Alluxio Presto Sandbox on AWS
This guide describes how to launch a single node sandbox with Alluxio and Presto preconfigured to run queries.
Overview
The Alluxio-Presto sandbox is an Amazon Machine Image offered on Amazon EC2 and features installations of MySQL, Hadoop, Hive, Presto, and Alluxio.
The goal of this guide is to show how Alluxio can improve Presto’s query performance by reading through Alluxio to access locally cached data, originally stored in an Amazon S3 bucket.
Prerequisites
Launch an EC2 instance with Presto + Alluxio stack
Open the web console
Open a web browser and navigate to the EC2 console, logging in with your credentials when prompted. Note the AWS region in the upper right corner.

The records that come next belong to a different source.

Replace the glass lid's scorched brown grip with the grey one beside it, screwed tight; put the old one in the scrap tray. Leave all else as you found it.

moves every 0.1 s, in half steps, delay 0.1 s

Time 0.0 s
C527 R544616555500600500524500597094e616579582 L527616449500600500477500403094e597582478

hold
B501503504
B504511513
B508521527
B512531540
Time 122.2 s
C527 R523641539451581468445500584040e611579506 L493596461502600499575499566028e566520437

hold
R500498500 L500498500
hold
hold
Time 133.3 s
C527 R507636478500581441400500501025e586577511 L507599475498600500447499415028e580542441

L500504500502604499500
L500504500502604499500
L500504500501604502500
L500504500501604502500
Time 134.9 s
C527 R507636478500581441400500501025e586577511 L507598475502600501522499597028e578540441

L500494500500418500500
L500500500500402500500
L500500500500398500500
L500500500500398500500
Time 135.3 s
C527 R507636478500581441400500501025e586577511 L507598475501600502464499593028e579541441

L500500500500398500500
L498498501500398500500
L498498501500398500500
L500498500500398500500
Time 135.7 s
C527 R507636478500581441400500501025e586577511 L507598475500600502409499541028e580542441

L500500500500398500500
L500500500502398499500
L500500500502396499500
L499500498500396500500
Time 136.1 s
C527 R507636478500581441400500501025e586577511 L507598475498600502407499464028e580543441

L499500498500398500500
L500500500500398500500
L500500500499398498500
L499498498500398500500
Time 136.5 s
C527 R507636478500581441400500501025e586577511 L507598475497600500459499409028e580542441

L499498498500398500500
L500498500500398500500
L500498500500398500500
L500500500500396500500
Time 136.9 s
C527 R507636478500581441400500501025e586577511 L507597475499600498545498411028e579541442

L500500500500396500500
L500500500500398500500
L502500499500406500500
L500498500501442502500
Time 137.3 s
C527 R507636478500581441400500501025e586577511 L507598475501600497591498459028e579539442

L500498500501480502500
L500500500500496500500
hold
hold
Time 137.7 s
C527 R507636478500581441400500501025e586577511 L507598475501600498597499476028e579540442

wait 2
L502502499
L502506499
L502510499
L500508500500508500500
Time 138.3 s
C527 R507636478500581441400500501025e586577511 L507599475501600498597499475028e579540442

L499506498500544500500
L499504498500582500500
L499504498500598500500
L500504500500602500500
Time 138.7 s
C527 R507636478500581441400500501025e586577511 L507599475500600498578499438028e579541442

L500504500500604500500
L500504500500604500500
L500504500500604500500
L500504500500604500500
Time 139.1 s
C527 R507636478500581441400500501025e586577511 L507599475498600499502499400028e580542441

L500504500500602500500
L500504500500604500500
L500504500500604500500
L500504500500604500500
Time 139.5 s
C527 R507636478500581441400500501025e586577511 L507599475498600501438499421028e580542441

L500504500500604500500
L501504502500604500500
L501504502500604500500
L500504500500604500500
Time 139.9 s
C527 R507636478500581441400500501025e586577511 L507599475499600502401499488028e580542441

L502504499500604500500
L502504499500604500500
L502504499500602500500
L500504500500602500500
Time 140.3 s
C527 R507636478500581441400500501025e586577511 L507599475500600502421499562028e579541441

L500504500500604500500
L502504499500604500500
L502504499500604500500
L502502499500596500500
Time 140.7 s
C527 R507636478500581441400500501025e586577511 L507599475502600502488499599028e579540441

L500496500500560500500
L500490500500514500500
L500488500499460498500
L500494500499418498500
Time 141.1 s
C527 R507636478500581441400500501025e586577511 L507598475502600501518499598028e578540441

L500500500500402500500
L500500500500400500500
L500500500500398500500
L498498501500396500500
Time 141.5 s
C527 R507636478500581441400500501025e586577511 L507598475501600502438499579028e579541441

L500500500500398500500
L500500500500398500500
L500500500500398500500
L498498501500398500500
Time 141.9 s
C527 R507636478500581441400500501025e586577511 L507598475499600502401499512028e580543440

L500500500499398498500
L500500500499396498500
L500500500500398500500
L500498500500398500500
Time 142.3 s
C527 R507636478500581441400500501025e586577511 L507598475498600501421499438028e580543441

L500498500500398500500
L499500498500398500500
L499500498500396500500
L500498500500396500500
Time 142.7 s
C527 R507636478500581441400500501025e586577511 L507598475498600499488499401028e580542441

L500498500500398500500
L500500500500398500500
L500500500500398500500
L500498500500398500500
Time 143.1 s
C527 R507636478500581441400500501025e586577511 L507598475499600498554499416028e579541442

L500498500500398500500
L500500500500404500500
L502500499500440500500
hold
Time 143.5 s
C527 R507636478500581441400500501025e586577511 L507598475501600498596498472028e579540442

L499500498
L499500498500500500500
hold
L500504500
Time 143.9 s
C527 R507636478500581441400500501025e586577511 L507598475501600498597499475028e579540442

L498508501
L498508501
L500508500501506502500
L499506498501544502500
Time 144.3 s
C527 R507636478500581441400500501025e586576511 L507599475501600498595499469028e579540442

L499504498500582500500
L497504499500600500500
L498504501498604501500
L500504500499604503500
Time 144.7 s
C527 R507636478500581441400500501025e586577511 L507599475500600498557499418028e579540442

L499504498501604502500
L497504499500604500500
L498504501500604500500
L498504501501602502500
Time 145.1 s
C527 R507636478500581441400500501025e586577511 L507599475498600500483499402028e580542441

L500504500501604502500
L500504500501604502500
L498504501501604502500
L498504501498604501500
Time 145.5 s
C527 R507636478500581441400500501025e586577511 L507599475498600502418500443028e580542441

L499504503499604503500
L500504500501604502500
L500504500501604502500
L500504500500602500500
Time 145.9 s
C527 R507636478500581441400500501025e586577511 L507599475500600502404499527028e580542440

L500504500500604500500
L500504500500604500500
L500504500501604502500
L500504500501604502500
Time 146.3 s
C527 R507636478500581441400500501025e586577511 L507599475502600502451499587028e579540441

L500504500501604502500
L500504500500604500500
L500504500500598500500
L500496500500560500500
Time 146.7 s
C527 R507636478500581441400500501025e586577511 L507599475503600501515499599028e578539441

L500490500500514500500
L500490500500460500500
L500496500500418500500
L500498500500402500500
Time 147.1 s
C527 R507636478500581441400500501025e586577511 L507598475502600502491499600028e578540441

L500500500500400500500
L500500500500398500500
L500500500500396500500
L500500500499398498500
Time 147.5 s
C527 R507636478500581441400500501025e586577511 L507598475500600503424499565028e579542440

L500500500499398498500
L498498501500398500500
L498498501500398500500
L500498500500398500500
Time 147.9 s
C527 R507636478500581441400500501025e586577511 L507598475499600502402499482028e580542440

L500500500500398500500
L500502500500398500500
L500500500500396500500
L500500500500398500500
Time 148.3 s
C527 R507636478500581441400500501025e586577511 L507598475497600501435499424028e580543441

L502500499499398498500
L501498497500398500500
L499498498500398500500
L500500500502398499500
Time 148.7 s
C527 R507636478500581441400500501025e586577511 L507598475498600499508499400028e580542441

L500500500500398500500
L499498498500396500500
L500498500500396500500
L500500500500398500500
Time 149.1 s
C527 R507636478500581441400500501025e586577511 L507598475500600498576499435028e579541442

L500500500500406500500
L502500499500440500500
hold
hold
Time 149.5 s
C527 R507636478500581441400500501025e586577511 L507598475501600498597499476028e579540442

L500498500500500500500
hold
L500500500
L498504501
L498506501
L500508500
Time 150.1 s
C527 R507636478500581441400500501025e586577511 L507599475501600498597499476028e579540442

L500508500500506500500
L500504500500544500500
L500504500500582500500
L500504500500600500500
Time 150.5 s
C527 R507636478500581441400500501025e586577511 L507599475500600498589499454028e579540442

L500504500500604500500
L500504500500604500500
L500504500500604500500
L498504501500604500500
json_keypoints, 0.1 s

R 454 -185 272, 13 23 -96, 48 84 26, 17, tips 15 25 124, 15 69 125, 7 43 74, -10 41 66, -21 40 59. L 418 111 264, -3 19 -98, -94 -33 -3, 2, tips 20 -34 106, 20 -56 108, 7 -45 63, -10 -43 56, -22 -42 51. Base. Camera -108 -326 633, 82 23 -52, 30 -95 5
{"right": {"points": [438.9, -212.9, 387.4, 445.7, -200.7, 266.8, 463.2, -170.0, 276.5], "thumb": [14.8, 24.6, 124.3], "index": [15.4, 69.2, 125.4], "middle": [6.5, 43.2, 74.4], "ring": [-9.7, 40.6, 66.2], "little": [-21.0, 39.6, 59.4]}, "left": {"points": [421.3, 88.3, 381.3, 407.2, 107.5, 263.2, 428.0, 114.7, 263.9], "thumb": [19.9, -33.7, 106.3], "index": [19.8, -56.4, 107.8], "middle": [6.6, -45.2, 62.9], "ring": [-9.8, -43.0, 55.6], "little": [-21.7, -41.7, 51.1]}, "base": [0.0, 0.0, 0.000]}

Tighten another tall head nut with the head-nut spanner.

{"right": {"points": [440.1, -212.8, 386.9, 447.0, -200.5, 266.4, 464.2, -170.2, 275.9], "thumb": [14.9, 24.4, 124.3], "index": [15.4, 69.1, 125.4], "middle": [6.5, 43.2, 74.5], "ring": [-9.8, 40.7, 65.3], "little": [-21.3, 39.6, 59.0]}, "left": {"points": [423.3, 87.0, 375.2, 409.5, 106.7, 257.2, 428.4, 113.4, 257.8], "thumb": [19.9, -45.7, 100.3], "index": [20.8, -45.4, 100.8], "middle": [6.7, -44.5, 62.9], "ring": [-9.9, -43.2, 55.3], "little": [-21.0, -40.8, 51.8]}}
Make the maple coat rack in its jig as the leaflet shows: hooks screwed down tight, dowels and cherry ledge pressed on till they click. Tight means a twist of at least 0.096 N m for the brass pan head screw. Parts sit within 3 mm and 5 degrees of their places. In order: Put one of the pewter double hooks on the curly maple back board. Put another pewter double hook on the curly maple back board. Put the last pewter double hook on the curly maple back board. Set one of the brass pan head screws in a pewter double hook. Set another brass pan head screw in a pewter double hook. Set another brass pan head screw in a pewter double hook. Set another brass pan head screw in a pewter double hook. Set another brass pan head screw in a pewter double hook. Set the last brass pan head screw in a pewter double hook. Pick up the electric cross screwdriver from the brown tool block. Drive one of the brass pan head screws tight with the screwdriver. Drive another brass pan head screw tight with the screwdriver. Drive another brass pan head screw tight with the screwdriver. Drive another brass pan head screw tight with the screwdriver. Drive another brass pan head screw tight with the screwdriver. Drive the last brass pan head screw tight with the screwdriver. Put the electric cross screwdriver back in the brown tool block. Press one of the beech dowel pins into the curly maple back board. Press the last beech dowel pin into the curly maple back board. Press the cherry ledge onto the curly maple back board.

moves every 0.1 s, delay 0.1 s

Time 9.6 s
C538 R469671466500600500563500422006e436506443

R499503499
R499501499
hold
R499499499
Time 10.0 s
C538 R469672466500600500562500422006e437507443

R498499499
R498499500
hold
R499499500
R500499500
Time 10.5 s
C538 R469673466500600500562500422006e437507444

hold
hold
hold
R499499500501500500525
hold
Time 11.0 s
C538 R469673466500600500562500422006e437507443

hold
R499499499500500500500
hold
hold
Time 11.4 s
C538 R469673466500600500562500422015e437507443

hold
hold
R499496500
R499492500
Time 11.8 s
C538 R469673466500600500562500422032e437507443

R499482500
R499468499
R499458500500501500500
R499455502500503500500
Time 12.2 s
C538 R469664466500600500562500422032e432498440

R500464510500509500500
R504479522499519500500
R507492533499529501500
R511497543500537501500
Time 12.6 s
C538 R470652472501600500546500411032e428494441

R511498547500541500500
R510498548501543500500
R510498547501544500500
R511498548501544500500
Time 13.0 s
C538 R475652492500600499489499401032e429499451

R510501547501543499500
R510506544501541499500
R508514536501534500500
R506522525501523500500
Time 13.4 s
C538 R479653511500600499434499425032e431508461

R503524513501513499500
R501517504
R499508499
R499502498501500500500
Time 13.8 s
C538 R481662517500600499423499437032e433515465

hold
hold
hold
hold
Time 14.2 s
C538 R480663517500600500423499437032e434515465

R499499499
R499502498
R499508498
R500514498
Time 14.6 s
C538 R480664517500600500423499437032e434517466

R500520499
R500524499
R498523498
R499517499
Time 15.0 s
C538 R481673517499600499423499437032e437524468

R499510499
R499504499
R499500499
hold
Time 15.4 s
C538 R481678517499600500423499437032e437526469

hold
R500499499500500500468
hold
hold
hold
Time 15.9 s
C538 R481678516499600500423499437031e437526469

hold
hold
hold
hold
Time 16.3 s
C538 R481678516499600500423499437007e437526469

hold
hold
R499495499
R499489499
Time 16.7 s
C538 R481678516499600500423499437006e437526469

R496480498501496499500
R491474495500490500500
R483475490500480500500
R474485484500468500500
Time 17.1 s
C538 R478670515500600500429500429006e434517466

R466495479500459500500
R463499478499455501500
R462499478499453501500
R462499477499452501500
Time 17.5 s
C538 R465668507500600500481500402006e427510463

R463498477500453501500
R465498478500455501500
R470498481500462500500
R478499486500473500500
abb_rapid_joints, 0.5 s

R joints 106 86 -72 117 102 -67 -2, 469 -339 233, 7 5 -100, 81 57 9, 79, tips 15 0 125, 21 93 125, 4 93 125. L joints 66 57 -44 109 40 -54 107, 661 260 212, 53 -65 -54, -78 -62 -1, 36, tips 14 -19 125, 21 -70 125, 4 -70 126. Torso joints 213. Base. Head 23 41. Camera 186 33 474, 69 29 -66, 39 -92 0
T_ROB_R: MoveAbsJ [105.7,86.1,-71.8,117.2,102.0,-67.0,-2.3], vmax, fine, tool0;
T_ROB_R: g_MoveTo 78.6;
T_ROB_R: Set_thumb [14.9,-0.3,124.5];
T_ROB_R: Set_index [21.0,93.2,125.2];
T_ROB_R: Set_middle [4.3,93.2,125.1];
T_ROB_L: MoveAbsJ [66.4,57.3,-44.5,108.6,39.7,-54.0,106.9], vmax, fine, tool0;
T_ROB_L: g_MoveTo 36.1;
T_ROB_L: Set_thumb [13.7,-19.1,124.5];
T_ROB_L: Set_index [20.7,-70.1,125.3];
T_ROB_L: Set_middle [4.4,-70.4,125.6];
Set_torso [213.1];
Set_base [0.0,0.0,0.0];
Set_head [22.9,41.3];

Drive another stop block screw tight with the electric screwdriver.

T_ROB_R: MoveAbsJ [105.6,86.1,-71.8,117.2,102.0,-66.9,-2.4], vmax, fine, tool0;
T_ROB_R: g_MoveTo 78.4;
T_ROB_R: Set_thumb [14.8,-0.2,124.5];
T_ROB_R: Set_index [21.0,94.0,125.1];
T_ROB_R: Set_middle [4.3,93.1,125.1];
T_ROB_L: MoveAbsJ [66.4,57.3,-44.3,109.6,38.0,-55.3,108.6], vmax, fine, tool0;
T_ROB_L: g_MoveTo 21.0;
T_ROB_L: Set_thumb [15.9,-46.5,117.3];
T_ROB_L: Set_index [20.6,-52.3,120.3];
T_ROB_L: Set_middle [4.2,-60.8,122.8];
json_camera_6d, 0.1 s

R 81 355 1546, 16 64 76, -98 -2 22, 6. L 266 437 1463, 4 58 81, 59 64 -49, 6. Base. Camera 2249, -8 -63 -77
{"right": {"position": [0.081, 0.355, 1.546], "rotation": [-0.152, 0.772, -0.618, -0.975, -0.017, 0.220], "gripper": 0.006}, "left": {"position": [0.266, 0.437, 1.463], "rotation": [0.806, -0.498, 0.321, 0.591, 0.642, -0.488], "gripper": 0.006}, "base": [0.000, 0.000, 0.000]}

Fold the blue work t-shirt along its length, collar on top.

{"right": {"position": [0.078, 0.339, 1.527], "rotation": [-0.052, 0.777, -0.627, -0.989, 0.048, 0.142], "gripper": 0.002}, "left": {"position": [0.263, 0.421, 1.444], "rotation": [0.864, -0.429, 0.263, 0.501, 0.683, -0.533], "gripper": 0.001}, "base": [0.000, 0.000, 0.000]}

Click on the region to open a dropdown of available regions. It is recommended to select the region that is geographically closest to your computer.
On the left sidebar, click the Instances
link to arrive at the following page:
Click the blue Launch Instance
button. This will navigate you to the first of several steps to launch an instance.
Choose an Amazon Machine Image (AMI) and Instance type
In the left sidebar, there are 4 categories: Quick Start, My AMIs, AWS Marketplace, and Community AMIs. Click on AWS Marketplace
and search for the Alluxio-Presto sandbox AMI by typing alluxio-presto-sandbox
in the search bar. Exactly one result should appear; click on its blue Select
button to proceed.
Note that each AMI has a unique ID in the form ami-xxxxxxxxxxxxxxxxx
. This ID differs depending on which AWS region was selected. If you would like to launch the AMI with spot instances, click on Community AMIs
and among the 2 selections, choose the one with the shorter name. The AMI with the longer name is derived from the shorter one but is constrained by the limitations imposed by AWS Marketplace.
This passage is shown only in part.